The present invention relates to a gas exchange valve of an internal combustion engine having a valve plate and a valve stem. The invention further relates to a method and an apparatus for coating such a gas exchange valves.

BACKGROUND

A species-related gas exchange valve of an internal combustion engine having a valve plate and a valve stem is known from DE 103 58 729 A1. In this case, a side of the valve plate facing away from a combustion chamber of the internal combustion engine has a catalytic coating, and a surface of the valve stem adjacent to the valve plate has an antiadhesive coating. This arrangement is intended in particular to prevent the gas exchange valve from becoming excessively coked during operation.

Gas exchange valves in internal combustion engines are generally exposed to high thermal and/or mechanical stresses. Besides the thermal stresses, chemical stresses, for example from oils, lubricants or other substances are also very significant, because they can often have a damaging effect on corrosion resistance, and therewith also wear resistance.

SUMMARY

The present invention therefore addresses the problem of providing an improved, or at least an alternative embodiment of a gas exchange valve of the species-related kind, which is characterised in particular by greater resistance to wear and greater resistance to corrosion.

This problem is solved according to the invention by the object of the independent claim(s). Advantageous embodiments are the objects of the dependent claims.
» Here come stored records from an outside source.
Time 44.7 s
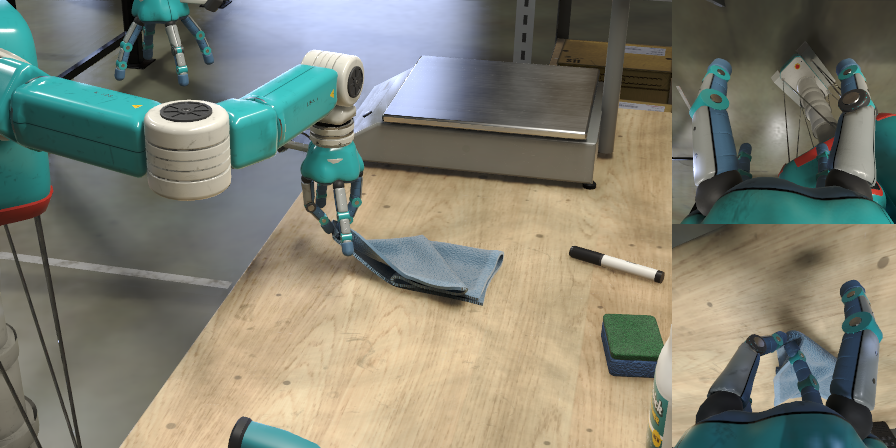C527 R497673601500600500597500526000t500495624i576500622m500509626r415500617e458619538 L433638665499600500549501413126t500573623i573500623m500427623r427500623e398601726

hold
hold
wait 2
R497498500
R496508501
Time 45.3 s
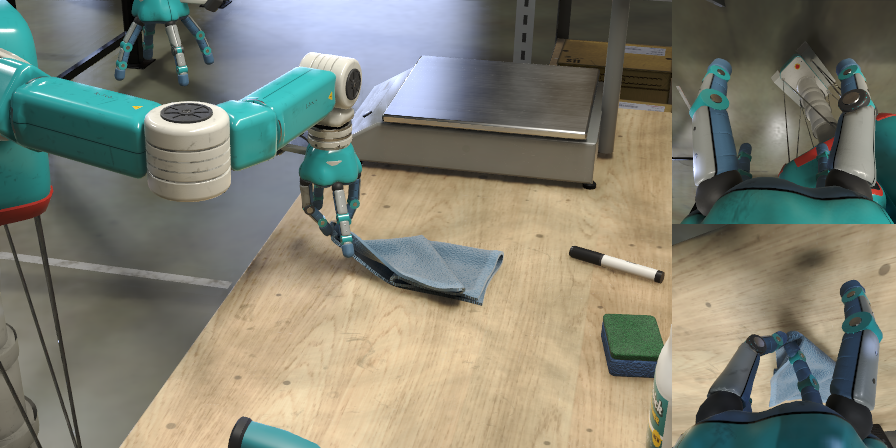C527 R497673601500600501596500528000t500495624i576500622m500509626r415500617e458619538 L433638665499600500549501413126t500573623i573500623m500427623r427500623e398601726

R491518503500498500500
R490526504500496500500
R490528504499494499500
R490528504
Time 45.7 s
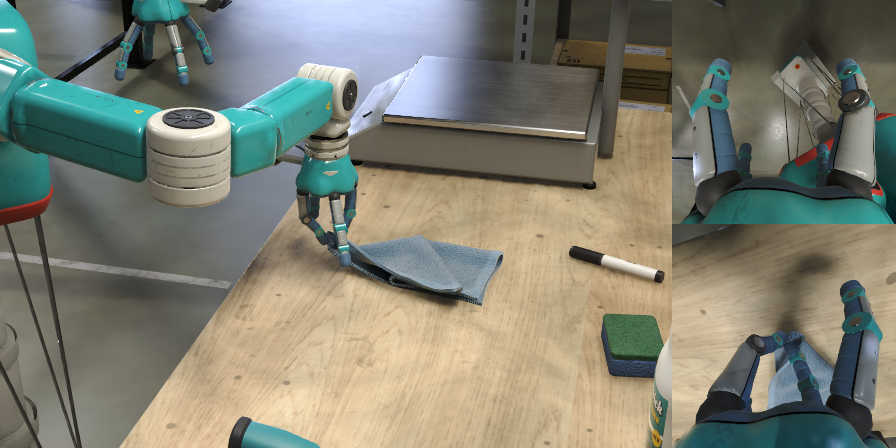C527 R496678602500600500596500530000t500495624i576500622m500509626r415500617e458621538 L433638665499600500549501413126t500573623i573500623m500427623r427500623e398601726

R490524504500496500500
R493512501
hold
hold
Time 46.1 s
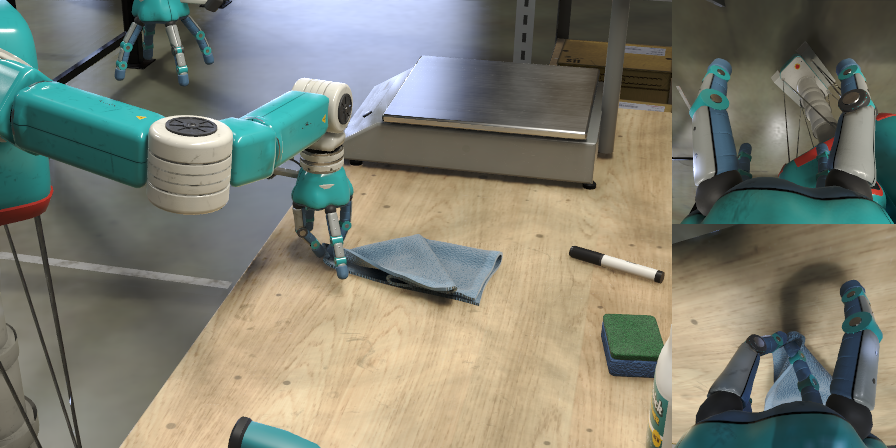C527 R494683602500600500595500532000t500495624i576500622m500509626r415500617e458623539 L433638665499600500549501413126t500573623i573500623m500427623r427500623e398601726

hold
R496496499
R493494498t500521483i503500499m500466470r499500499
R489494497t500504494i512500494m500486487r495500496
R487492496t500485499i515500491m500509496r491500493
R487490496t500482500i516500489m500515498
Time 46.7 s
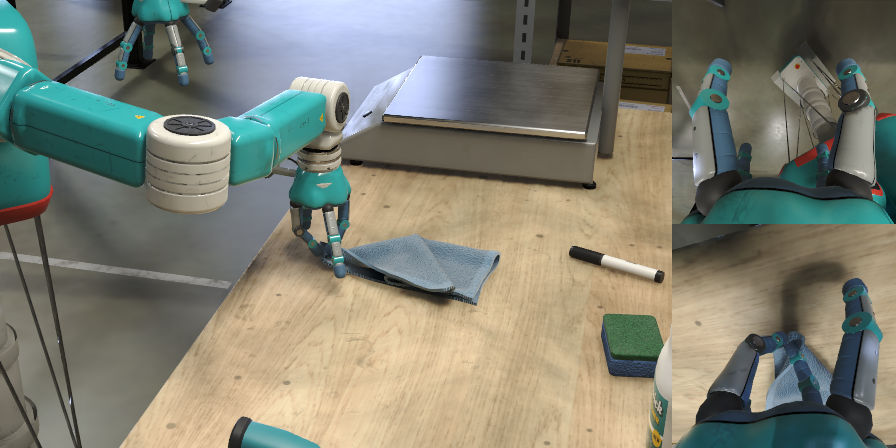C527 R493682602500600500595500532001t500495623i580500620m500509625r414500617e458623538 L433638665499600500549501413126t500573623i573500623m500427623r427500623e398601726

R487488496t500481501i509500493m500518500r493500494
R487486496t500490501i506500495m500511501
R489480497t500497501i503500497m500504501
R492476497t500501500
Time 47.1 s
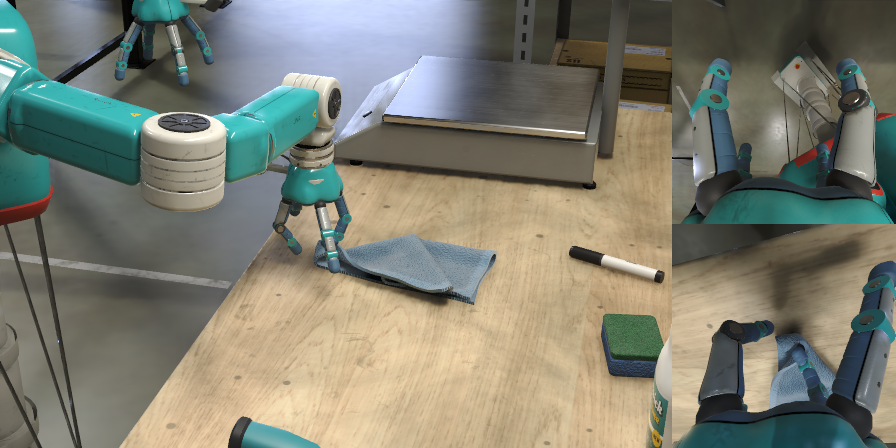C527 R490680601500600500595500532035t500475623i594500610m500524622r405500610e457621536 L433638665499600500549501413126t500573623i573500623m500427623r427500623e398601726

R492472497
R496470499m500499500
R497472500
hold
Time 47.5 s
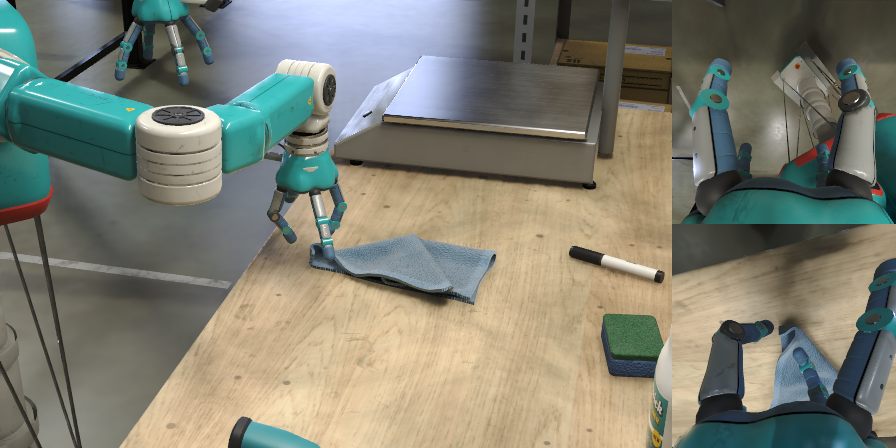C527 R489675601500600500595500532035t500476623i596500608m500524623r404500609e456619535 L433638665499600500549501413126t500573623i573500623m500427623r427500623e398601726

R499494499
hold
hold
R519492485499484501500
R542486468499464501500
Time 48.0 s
The present invention is based on the general idea of providing a gas exchange valve of an internal combustion engine having a valve plate and a valve stem that is known per se with a nickel-phosphorus layer applied galvanically to at least areas of at least the valve stem, wherein such a layer has a phosphorus content greater than 10% by volume, particularly between 11 and 13% by volume. With such a very high phosphorus content of>10% by volume, it is possible to provide a hitherto unattainable level of corrosion protection. Surprisingly, a nickel-phosphorus layer created in this way also proved to be particularly resistant to intercrystalline corrosion, hot gas and condensate corrosion. In order to be able to obtain such a high phosphorus content, the galvanic fluid must first be mixed extremely well during galvanic coating, to ensure that phosphorus is present in sufficient quantity and that hydrogen generated during coating, which also collects on the valve profile, particularly in the region of the valve stem, does not interfere with the phosphorus deposition. Coating must also be carried out with a relatively low current density in the range from 3.5-4.5 A/dm². This is the current density range in which the maximum phosphorus content in the Ni-layer is achieved. However, this also necessitates longer coating times. In this context, an extremely homogeneous and even layer thickness distribution may be obtained by using a shaped anode for example.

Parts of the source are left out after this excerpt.